Fotógrafa: María Paola Garrido Barrera
En el principio, la tierra era sólo un desorden y un vacío, las tinieblas estaban sobre la faz del abismo y sólo se escuchaba un silencio infinito. Y Dios, el Supremo Hacedor de todas las cosas, en su soledad abnegada, decidió que era suficiente así que tendió su mano y fue hecha la luz en la profundidad de las sombras. Y vio Dios que cuanto había hecho era bueno, pero aún la nada parecía abarcarlo todo…
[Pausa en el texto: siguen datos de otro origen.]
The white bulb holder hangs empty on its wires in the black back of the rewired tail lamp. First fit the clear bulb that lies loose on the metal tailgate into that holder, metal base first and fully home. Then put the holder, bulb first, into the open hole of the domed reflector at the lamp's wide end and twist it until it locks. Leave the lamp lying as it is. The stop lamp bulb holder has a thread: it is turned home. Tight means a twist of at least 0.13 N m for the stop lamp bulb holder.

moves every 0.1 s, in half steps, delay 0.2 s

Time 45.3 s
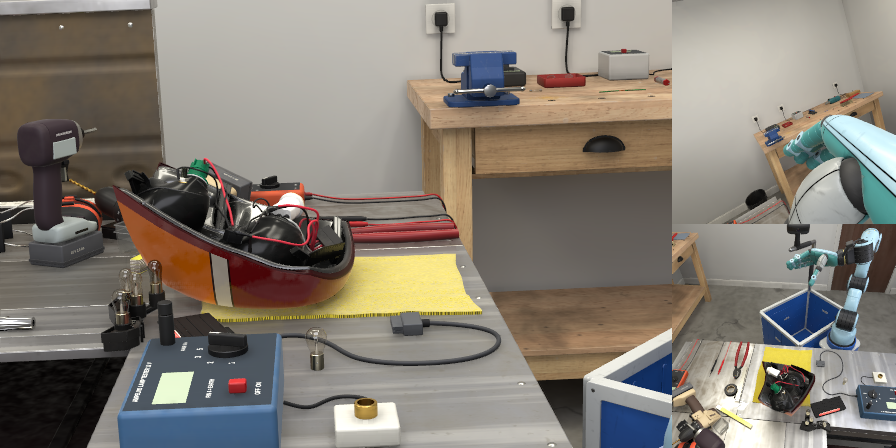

En la noche del quinto día, Dios se dio cuenta de la banalidad de su creación así que decidió hacer algo más; y la hizo a Ella, a su honra y semejanza la hizo, la hizo mujer para que fuera la emanación de la vida en carne propia, le dio dos luceros por ojos y depositó en ellos la chispa de un incensario, para que, así como los faros en alta mar acompañan a los navegantes en su búsqueda nocturna, asimismo, ellos ayuden a los mortales a encontrar el camino de regreso a casa, le hizo una boca y puso en ella el murmullo del quetzal, para que todo aquel que oiga escuche el cantar del cielo.
Y vio Dios que cuanto había hecho era bueno y se maravilló suntuosamente de la obra de sus manos. Y al séptimo día descansó y contempló su creación, y entre todo lo que había hecho, Ella era su obra predilecta porque representaba todo lo bueno que Él sentía por el mundo, porque a diferencia de todo lo pomposamente perfecto que había creado, Ella comprendía lo que a Él se le escapaba, comprendía la belleza de lo defectuoso y lo espontáneo en la naturaleza humana, comprendía que las arrugas de la vida pedestre, eran más que una muerte anunciada, eran la culminación del contraste de muchas sonrisas y lamentos en el tiempo de los desterrados.